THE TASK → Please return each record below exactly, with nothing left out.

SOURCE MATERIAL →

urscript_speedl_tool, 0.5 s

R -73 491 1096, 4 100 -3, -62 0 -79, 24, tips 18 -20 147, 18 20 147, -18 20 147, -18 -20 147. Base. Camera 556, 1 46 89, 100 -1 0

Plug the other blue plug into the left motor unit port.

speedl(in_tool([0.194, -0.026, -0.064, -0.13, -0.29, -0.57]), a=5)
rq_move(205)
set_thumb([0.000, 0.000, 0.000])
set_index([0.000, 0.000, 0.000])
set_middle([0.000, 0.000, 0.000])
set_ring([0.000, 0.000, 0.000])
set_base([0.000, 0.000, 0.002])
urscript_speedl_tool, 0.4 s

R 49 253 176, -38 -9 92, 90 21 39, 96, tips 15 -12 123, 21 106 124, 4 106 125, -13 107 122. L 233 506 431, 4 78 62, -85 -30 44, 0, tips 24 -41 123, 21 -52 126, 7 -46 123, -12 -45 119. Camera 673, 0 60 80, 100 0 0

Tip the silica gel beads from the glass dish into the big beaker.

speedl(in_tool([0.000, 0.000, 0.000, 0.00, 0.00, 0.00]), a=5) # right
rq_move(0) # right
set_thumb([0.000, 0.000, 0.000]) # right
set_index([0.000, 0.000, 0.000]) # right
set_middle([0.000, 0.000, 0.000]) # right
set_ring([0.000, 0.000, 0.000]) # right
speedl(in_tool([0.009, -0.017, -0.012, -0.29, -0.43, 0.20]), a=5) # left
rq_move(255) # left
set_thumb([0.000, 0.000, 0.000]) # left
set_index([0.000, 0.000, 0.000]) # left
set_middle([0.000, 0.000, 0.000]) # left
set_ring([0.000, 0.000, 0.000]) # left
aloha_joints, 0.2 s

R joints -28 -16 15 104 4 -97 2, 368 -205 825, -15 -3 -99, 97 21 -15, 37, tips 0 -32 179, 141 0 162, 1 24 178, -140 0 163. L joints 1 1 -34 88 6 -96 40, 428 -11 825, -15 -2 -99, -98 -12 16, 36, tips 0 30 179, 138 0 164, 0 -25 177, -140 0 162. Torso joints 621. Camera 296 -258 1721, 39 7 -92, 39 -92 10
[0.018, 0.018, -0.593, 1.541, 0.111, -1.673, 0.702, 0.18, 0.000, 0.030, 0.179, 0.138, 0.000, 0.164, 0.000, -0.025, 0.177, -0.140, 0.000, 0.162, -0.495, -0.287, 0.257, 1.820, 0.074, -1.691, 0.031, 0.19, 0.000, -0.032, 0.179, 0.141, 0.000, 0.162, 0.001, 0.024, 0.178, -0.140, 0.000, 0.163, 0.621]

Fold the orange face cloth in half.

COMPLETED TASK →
urscript_speedl_tool, 0.5 s

R -73 491 1096, 4 100 -3, -62 0 -79, 24, tips 18 -20 147, 18 20 147, -18 20 147, -18 -20 147. Base. Camera 556, 1 46 89, 100 -1 0

Plug the other blue plug into the left motor unit port.

speedl(in_tool([0.194, -0.026, -0.064, -0.13, -0.29, -0.57]), a=5)
rq_move(205)
set_thumb([0.000, 0.000, 0.000])
set_index([0.000, 0.000, 0.000])
set_middle([0.000, 0.000, 0.000])
set_ring([0.000, 0.000, 0.000])
set_base([0.000, 0.000, 0.002])
urscript_speedl_tool, 0.4 s

R 49 253 176, -38 -9 92, 90 21 39, 96, tips 15 -12 123, 21 106 124, 4 106 125, -13 107 122. L 233 506 431, 4 78 62, -85 -30 44, 0, tips 24 -41 123, 21 -52 126, 7 -46 123, -12 -45 119. Camera 673, 0 60 80, 100 0 0

Tip the silica gel beads from the glass dish into the big beaker.

speedl(in_tool([0.000, 0.000, 0.000, 0.00, 0.00, 0.00]), a=5) # right
rq_move(0) # right
set_thumb([0.000, 0.000, 0.000]) # right
set_index([0.000, 0.000, 0.000]) # right
set_middle([0.000, 0.000, 0.000]) # right
set_ring([0.000, 0.000, 0.000]) # right
speedl(in_tool([0.009, -0.017, -0.012, -0.29, -0.43, 0.20]), a=5) # left
rq_move(255) # left
set_thumb([0.000, 0.000, 0.000]) # left
set_index([0.000, 0.000, 0.000]) # left
set_middle([0.000, 0.000, 0.000]) # left
set_ring([0.000, 0.000, 0.000]) # left
aloha_joints, 0.2 s

R joints -28 -16 15 104 4 -97 2, 368 -205 825, -15 -3 -99, 97 21 -15, 37, tips 0 -32 179, 141 0 162, 1 24 178, -140 0 163. L joints 1 1 -34 88 6 -96 40, 428 -11 825, -15 -2 -99, -98 -12 16, 36, tips 0 30 179, 138 0 164, 0 -25 177, -140 0 162. Torso joints 621. Camera 296 -258 1721, 39 7 -92, 39 -92 10
[0.018, 0.018, -0.593, 1.541, 0.111, -1.673, 0.702, 0.18, 0.000, 0.030, 0.179, 0.138, 0.000, 0.164, 0.000, -0.025, 0.177, -0.140, 0.000, 0.162, -0.495, -0.287, 0.257, 1.820, 0.074, -1.691, 0.031, 0.19, 0.000, -0.032, 0.179, 0.141, 0.000, 0.162, 0.001, 0.024, 0.178, -0.140, 0.000, 0.163, 0.621]

Fold the orange face cloth in half.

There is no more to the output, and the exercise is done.